It's on those who want alternative explanations to demonstrate even the slightest need for them exists - there is no scientific evidence that exists which suggests the operation of brains as computers, as information processors, as substrate independent equivalents to Turing machines, are insufficient to any of the cognitive phenomena known across the entire domain of human knowledge.
We are brains in bone vats, connected to a wonderful and sophisticated sensorimotor platform, and our brains create the reality we experience by processing sensor data and constructing a simulation which we perceive as subjective experience.
The explanation we have is sufficient to the phenomenon. There's no need or benefit for searching for unnecessarily complicated alternative interpretations.
If you aren't satisfied with the explanation, it doesn't really matter - to quote one of Neil DeGrasse Tyson's best turns of phrase: "the universe is under no obligation to make sense to you"
If you can find evidence, any evidence whatsoever, and that evidence withstands scientific scrutiny, and it demands more than the explanation we currently have, then by all means, chase it down and find out more about how cognition works and expand our understanding of the universe. It simply doesn't look like we need anything more, in principle, to fully explain the nature of biological intelligence, and consciousness, and how brains work.
Mind as interdimensional radios, mystical souls and spirits, quantum tubules, none of that stuff has any basis in a ruthlessly rational and scientific review of the science of cognition.
That doesn't preclude souls and supernatural appearing phenomena or all manner of "other" things happening. There's simply no need to tie it in with cognition - neurotransmitters, biological networks, electrical activity, that's all you need.
Right back at you, brochacho. I'm not the one making a positive claim here. You're the one who insists that it must work in a specific way because you can't conceive of any alternatives. I have never seen ANY evidence or study linking any existent AI or computer system to human cognition.
>There's no need or benefit for searching for unnecessarily complicated alternative interpretations.
Thanks, if it's alright with you I might borrow this argument next time somebody tries to tell me the world isn't flat.
>It simply doesn't look
That's one of those phrases you use when you're REALLY confident that you know what you're talking about.
> like we need anything more, in principle, to fully explain the nature of biological intelligence, and consciousness, and how brains work.
Please fully explain the nature of intelligence, consciousness, and how brains work.
>Mind as interdimensional radios, mystical souls and spirits, quantum tubules, none of that stuff has any basis in a ruthlessly rational and scientific review of the science of cognition.
well i definitely never said anything even remotely similar to that. If i didn't know any better i might call this argument a "hallucination".
This is the point, we don't know the delta between brains and AI any assumption is equivalent to my statement.
But I think most people get what GP means.
When you think in these terms, it becomes clear that LLMs can’t have certain types of experiences (eg see in color) but could have others.
A “weak” panpsychism approach would just stop at ruling out experience or qualia based on physical limitations. Yet I prefer the “strong” pansychist theory that whatever is not forbidden is required, which begins to get really interesting (would imply that for example an LLM actually experiences the interaction you have with it, in some way).
As for applying the word thinking to AI systems, it's already in common usage and this won't change. We don't have any other candidate words, and this one is the closest existing word for referencing a computational process which, one must admit, is in many ways (but definitely not in all ways) analogous to human thought.
I think there is abundant evidence that the answer is ‘no’. The main reason is that consciousness doesn’t give you new physics, it follows the same rules and restrictions. It seems to be “part of” the standard natural universe, not something distinct.
if there's surely no algo to solve the halting problem, why would there be maths that describes consciousness?
Having read “I Am a Strange Loop” I do not believe Hofstadter indicates that the existence of Gödel’s theorem precludes consciousness being realizable on a Turing machine. Rather if I recall correctly he points out that as a possible argument and then attempts to refute it.
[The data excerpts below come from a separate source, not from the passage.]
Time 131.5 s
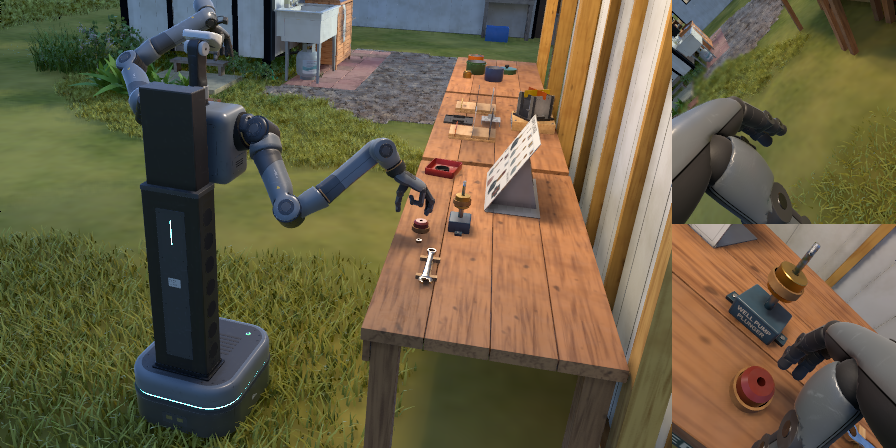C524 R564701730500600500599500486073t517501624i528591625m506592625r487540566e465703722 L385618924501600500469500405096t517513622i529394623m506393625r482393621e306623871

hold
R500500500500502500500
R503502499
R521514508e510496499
On the other hand Penrose is a prominent believer that human’s ability to understand Gödel’s theorem indicates consciousness can’t be realized on a Turing machine but there’s far from universal agreement on that point.
I'll try and ask OG q more clearly: why would the brain, consciousness, be formalizable?
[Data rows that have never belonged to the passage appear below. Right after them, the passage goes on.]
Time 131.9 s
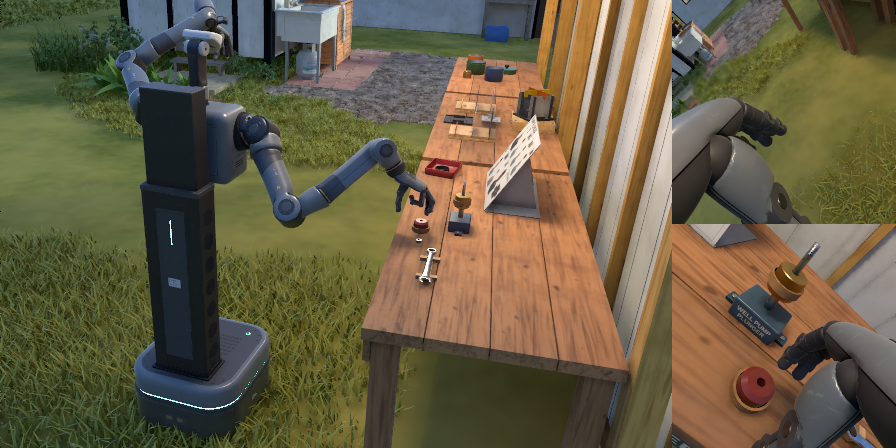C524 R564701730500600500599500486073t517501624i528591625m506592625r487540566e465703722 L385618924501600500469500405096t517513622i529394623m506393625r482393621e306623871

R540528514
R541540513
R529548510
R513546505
I think there's a yearn view nature as adhering to an underlying model, and a contrary view that consciousness is transcendental, and I lean towards the latter
That wasn't the assumption though, it was only that human brains work by some "non-magical" electro-chemical process which could be described as a mechanism, whether that mechanism followed the same principles of AI or not.
They're not equivalent at all because the AI is by no means biological. "It's just maths" could maybe be applied to humans but this is backed entirely by supposition and would ultimately just be an assumption of its own conclusion - that human brains work on the same underlying principles as AI because it is assumed that they're based on the same underlying principles as AI.